Praveen Gupta

Personal information
- Born: 8 December 1986 (age 39) Meerut, Uttar Pradesh, India
- Nickname: Raju
- Batting: Left-handed
- Bowling: Slow left-arm
- Role: Bowler

Domestic team information
- 2003–present: Uttar Pradesh
- 2023: Manipal Tigers

Career statistics
| Competition | FC | LA | T20 |
| Matches | 53 | 39 | 12 |
| Runs scored | 841 | 193 | 27 |
| Batting average | 16.17 | 11.35 | 5.40 |
| 100s/50s | 0/3 | 0/0 | 0/0 |
| Top score | 74 | 29 | 10 |
| Balls bowled | 9591 | 1734 | 246 |
| Wickets | 122 | 46 | 11 |
| Bowling average | 33,09 | 26.43 | 29.36 |
| 5 wickets in innings | 3 | 0 | 0 |
| 10 wickets in match | 0 | 0 | 0 |
| Best bowling | 5/11 | 4/18 | 2/23 |
| Catches/stumpings | 19/– | 9/– | 1/– |
- Source: Cricinfo, 19 August 2025

= Praveen Gupta =

Indian cricketer (born 1986)

Praveen Gupta (born 8 December 1986) is an Indian first-class cricketer who plays for Uttar Pradesh. A slow left-arm bowler, he has played cricket across all three formats of the game for Uttar Pradesh and Manipal Tigers.

== Career ==
Gupta first played for Uttar Pradesh at Under-16 level during the 2000–01 season, featuring in the Central Zone league and knockout stages, and playing in the final against Delhi Under 16s at Eden Gardens in January 2001.

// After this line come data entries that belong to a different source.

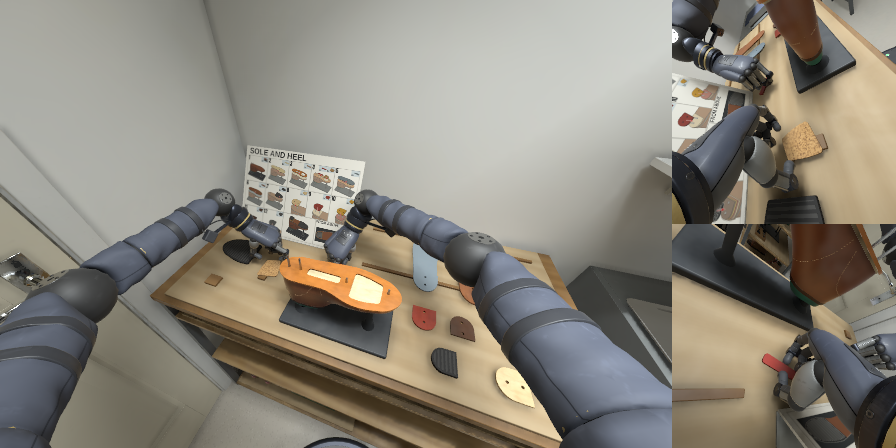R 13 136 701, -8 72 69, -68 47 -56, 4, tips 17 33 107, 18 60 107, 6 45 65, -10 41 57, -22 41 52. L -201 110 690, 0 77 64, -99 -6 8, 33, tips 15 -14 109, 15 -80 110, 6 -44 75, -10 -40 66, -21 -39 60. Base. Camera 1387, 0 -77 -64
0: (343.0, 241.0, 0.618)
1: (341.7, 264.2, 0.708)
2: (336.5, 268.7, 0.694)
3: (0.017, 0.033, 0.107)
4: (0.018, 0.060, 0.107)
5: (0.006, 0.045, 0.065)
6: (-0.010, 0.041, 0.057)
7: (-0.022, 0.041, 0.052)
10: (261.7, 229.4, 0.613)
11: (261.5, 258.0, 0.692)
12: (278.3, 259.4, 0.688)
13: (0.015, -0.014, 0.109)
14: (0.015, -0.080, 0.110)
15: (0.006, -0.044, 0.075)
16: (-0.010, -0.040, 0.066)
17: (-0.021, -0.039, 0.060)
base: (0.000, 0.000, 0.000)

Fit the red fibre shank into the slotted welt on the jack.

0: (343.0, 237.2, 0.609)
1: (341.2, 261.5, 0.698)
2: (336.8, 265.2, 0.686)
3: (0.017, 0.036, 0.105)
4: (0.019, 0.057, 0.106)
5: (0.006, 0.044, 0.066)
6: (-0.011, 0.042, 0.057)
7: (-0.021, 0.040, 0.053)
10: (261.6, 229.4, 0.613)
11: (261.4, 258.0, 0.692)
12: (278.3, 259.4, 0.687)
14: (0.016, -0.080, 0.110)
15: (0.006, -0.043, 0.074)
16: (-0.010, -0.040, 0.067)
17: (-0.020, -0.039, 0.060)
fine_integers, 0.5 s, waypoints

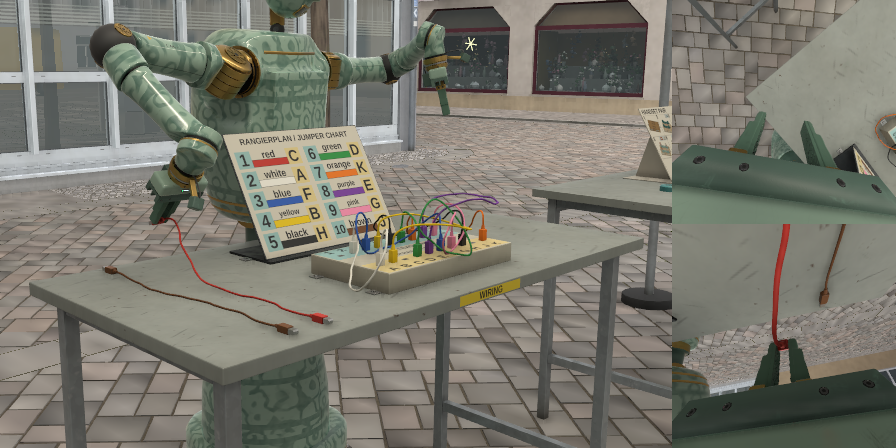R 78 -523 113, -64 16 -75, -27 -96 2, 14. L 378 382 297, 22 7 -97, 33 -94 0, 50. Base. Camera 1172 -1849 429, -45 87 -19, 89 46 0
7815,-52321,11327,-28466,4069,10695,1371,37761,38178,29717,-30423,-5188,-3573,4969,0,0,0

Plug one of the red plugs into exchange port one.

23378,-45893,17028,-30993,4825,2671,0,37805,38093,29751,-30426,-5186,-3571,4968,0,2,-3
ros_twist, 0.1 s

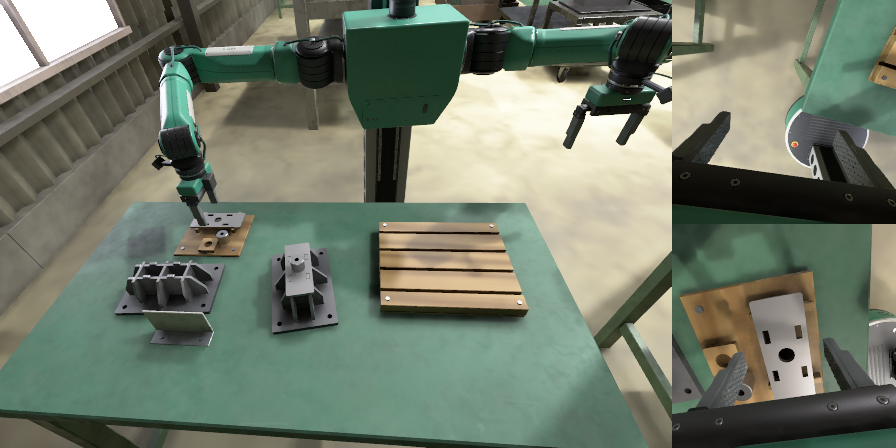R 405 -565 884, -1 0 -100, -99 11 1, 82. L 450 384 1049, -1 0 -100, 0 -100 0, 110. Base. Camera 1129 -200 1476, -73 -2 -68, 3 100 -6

In early 2003, Gupta represented Central Zone Under-19s in the Vinoo Mankad Trophy. Soon after, he made both his first-class and List A debut in the same season. The following year, in 2004, Gupta was selected in the India squad for the ICC Under-19 Cricket World Cup in Bangladesh, alongside players such as Ambati Rayudu, Dinesh Karthik, Suresh Raina and others. Across the event he claimed 11 wickets in seven innings at an average of 14.72, finishing among India’s leading wicket-takers as the team reached the semi-finals. He later played in the CK Nayudu Trophy for Uttar Pradesh in the 2005–06 and 2006–07 seasons, bridging into senior domestic cricket.

He made his Twenty20 debut for Uttar Pradesh against Railways on October 20, 2009. Gupta joined Manipal Tigers in the 2023 season of the Legends Cricket League (LLC), aiding them to emerge as LLC Champions. As of 2025, he has continued to play domestic cricket for Uttar Pradesh. He has also joined Central Delhi Kings in the Delhi Premier League as a coach and team mentor.